Still, for technical reasons, I don’t have the space to discuss this here. Bringing a dead cell back to life is better done using a fast charge.
The discharge of a Deep-Cycle battery
There are ways and tools that you can use to determine the capacity of charge the cells can hold. This way, you can know how long to charge it and how long to let it sit in case you store it for the winter.
By the way, when storing for the winter, it is best to cover the positive and negative terminals to prevent corrosion. We are talking about a deep-cycle battery, so corrosion can happen.
Based on its size of it, the depth of discharge will be different. Smaller ones like 8V or 6V have a much slower discharge level than a normal 12V or even 48V battery.
When storing, it is best to allow a batter to have a percent discharge of less than 50% but no more than 20%.
The time it takes to have a batter discharge while just sitting idle is largely determined by the half-cycle discharge. Older batters have a different capacity to hold a charge. The process of using a charger will indicate this.
What mode should the golf cart be in when charging?
Most carts should be in “cart in tow mode” or “storage mode” this way, the cart’s internals will lay off the energy cells for dependence and allow it to charge fastest.
Are Trojan golf cart batteries worth the money?
Trojan golf cart batteries are the Duracell of golf carts–they last way, way longer than other golf cart batteries, but they cost way, way more.
Whether Trojan golf batteries are worth the money depends on factors such as how often you use your golf cart.
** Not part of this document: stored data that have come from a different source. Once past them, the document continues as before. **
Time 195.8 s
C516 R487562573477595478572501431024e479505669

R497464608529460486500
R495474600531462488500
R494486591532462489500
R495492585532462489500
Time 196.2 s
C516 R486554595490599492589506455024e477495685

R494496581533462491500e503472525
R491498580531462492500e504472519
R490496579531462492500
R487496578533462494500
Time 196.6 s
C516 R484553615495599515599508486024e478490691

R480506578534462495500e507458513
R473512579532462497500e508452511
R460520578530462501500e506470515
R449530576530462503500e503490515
The more often you use your cart, and the better you (or someone you pay) look after its battery terminals, the more a Trojan would be worth it.
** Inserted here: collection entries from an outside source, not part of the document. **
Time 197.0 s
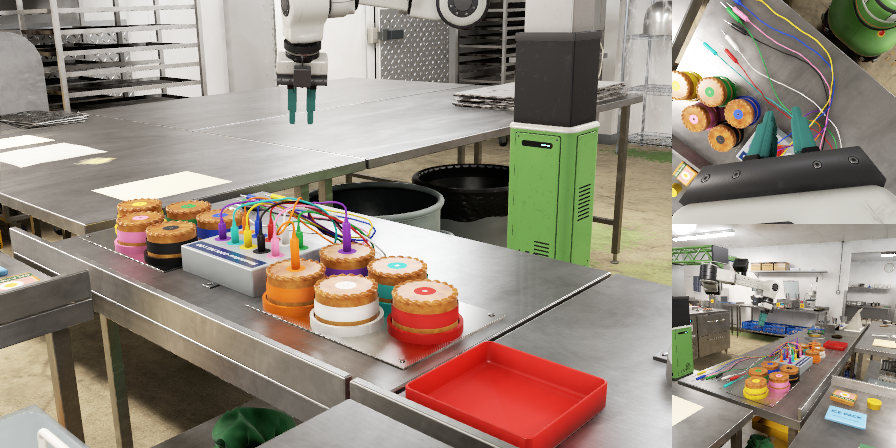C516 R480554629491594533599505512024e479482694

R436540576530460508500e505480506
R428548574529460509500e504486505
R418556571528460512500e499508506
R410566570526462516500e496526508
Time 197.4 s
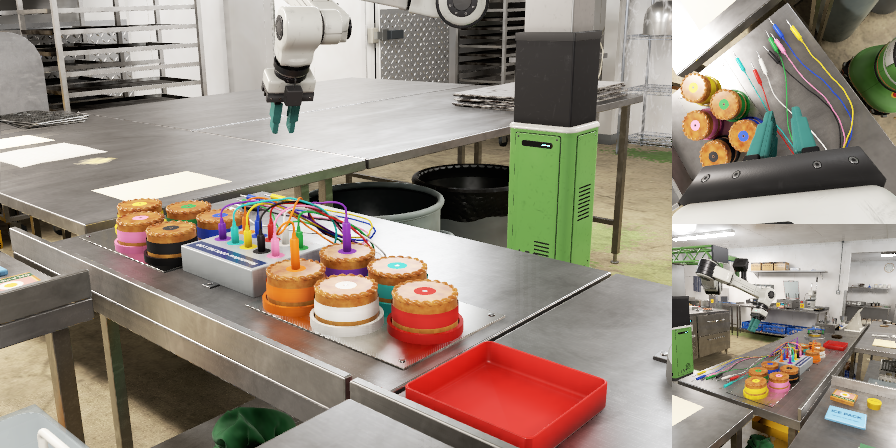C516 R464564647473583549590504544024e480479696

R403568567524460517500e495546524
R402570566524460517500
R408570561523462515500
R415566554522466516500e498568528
Is it okay to use a regular charger on my golf cart battery?
It is not ideal, but if needs must, then as a rare ad hoc solution, if you find yourself in a bind, you might be able to get away with it, whether it’s an electric golf cart or a standard one.
That said, remember that you are probably not helping your battery, and in a worst-case scenario, you may be doing irretrievable harm to the battery compartment. (By the way, if you were wondering, you can charge your battery by hooking it up to a regular outlet. Think about it. If you could, we all would.)
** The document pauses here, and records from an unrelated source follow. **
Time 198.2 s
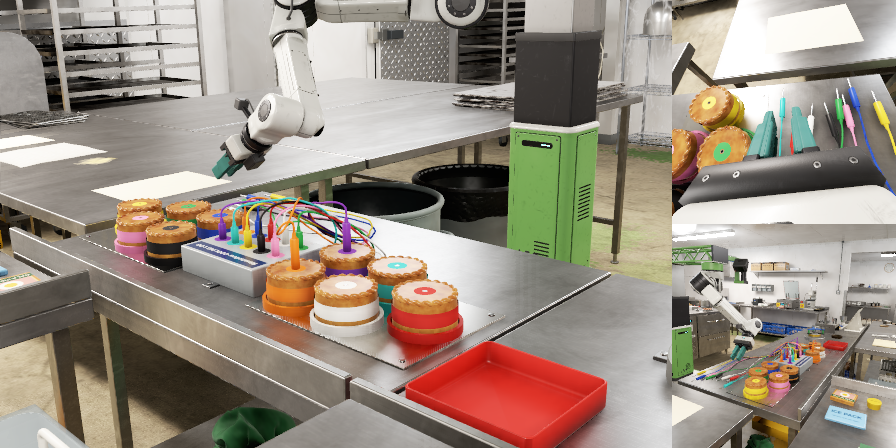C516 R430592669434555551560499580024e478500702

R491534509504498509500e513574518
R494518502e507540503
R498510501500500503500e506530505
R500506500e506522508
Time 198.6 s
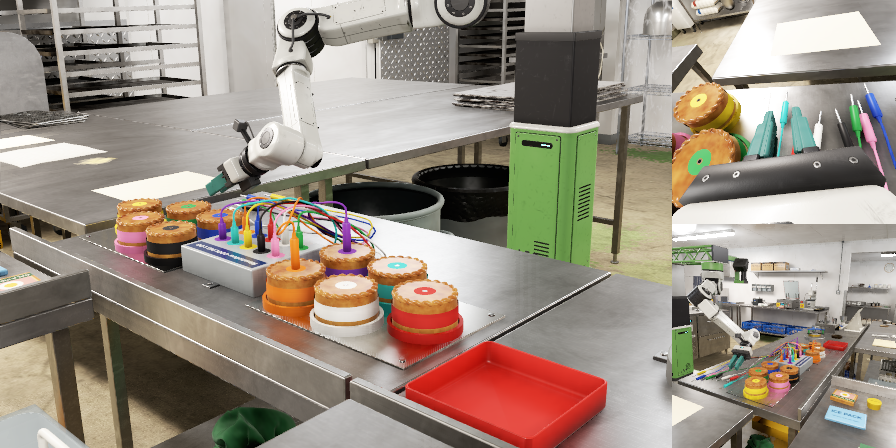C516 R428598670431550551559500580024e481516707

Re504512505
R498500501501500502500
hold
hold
How long does it take to recharge a dead golf cart battery?
Typical values range from your source through the battery cables to the cart and can take between 8 and 12 hours. Whatever charger you use, ensure the current and lights are consistent, showing that the cart is indeed charged.
Most charges will have a green light to indicate that charging is complete. Prolonged use of a charger that does not have a trickle or automatic shut-off can cause damage to the cells. So always be in a position where you can spot-check it until you are comfortable that it can charge reliably.
You can shorten this time by using a fast charger, which, unlike other folks, isn’t something I would ever need to do as I never let my golf cart go dead.
In fact, quite the opposite–before I go on vacation or as winter heaves into view, I bring up my cart to a full charge and store it away until spring.
Final Thoughts on Charging Your Cart
Charging a golf cart involves reading the manufacturer’s instructions carefully (and I mean really read it, really carefully).
Follow the manufacturer’s instructions in the letter.
This includes maintaining distilled water at the correct levels and using a recommended charger. Do not skimp on charging time, but also do not overcharge it. Use a timer if required.
If you do this well enough, you can really extend the life of your batteries within your golf cart and use it for years to come.